Continual improvement and innovation are not a “nice to have”; they are essential activities within the PQS. If we as an industry can improve our ability to reliably estimate risk and demonstrate the reductions in risk that should arise as a result of continual improvement and innovation, the benefits could be far-reaching.

Consider a situation in which the level of risk reduction that is delivered by each control in a unit operation is objectively understood, documented, and adjusted, as needed, when warranted by new knowledge. This is process understanding at its best! This kind of knowledge will enable one to construct a spectrum of importance (or a continuum) of risk with respect to those GMP controls (39). This would help move away from the overly simplistic critical/non-critical binary approach to process parameters that is currently in widespread use. With such a spectrum in place, true data-driven and risk-based control strategies could be established, reflecting those controls that have been verified as being important in reducing risks or in keeping risks low.

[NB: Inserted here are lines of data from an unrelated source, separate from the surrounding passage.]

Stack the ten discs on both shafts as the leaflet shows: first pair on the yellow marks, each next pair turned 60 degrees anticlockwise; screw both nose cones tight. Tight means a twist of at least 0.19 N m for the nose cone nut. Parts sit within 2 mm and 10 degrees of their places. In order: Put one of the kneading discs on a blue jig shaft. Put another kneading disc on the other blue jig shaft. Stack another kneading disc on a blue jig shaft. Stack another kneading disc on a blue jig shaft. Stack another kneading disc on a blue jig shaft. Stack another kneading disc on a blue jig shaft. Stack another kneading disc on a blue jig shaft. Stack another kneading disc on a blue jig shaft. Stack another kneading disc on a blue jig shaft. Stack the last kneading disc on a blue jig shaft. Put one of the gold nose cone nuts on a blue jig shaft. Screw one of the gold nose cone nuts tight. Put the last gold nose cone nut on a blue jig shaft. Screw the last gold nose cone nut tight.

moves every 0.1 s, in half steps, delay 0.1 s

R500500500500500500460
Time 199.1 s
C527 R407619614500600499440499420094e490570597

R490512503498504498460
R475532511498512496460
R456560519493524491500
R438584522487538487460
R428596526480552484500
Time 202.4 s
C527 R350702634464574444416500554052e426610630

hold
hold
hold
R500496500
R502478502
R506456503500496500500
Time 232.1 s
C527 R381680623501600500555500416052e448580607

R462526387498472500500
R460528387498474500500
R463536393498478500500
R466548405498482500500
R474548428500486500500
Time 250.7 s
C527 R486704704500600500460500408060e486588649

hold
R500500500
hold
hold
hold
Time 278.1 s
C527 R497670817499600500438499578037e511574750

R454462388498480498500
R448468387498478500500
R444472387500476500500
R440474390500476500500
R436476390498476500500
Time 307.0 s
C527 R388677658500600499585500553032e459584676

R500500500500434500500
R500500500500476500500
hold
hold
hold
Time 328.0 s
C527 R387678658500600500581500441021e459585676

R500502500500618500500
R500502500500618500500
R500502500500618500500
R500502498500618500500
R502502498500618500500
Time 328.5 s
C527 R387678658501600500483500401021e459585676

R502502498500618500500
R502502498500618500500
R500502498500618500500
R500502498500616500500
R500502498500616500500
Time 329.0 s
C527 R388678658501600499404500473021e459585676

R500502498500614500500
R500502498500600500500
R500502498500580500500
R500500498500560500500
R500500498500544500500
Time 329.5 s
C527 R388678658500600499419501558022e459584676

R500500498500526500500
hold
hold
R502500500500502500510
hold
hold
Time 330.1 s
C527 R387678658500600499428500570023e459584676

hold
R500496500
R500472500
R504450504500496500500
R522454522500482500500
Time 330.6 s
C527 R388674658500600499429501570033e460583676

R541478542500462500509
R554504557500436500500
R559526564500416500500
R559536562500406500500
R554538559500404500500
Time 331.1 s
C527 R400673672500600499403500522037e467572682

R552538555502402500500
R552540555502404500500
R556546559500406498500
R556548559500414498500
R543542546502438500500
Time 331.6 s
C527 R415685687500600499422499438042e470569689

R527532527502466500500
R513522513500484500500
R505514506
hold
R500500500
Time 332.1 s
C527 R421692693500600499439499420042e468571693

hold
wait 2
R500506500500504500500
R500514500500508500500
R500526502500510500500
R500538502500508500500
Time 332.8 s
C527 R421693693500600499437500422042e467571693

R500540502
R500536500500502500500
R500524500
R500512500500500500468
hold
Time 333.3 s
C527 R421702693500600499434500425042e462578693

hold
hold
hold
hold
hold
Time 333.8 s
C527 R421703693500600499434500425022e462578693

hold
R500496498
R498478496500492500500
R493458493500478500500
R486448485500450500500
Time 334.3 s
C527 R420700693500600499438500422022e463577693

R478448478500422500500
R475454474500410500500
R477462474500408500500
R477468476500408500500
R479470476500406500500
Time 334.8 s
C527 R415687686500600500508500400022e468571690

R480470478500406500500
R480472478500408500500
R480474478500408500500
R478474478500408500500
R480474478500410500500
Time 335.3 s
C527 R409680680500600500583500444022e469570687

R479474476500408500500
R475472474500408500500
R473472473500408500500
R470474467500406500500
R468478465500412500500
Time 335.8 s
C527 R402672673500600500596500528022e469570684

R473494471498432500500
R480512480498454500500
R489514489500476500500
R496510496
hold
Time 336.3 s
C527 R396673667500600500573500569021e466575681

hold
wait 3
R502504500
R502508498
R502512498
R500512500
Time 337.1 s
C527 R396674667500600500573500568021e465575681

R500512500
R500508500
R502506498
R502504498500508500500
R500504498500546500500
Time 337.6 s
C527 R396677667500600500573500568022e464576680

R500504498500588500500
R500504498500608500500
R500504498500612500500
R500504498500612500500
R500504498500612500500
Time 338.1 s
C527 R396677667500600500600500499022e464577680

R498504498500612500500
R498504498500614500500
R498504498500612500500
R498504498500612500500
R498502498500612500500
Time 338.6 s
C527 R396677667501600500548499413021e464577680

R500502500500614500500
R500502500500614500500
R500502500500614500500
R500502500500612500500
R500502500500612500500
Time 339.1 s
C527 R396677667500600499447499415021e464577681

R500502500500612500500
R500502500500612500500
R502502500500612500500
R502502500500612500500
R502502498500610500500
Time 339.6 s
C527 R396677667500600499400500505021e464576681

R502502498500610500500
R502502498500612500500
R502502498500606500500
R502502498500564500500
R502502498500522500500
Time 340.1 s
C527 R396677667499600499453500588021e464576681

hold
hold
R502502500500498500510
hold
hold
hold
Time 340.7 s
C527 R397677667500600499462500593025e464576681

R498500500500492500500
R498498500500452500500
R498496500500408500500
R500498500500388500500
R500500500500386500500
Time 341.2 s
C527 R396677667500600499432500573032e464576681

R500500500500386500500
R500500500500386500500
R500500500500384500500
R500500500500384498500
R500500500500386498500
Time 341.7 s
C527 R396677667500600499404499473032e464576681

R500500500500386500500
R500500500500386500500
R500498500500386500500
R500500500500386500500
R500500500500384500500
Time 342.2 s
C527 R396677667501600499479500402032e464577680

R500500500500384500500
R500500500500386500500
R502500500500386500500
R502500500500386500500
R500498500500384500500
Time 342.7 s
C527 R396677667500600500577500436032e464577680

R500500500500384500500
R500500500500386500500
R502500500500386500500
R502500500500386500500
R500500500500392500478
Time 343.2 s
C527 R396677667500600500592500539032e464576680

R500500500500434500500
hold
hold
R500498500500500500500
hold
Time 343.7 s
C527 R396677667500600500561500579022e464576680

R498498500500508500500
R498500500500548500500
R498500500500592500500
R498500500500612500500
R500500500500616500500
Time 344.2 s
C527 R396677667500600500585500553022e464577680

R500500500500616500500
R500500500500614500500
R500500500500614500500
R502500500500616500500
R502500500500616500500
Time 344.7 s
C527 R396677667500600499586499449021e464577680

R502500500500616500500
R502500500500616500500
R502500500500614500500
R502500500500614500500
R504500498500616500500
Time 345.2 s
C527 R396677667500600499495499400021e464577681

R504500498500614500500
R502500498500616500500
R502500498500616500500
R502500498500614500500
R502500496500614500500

This could also lead to true risk-based validation and verification, where the type and extent of validation and/or verification performed on a process is directly related to the relative importance (from a risk to product quality perspective) of the various controls in the process that are being validated. The end result—lower levels of process variability, fewer recurring deviations, fewer defects, and higher levels of assurance in product quality and ultimately patient safety.

Conflict of Interest Statement

Authors declare no conflicts of interest. The views expressed in this paper are those of the authors, are aligned with the positions of the PDA Post-Approval Changes for Innovation and Availability of Medicines Task Force (PAC iAM) and should not be taken to represent the views of the Health Products Regulatory Authority (HPRA) or Roche/Genentech.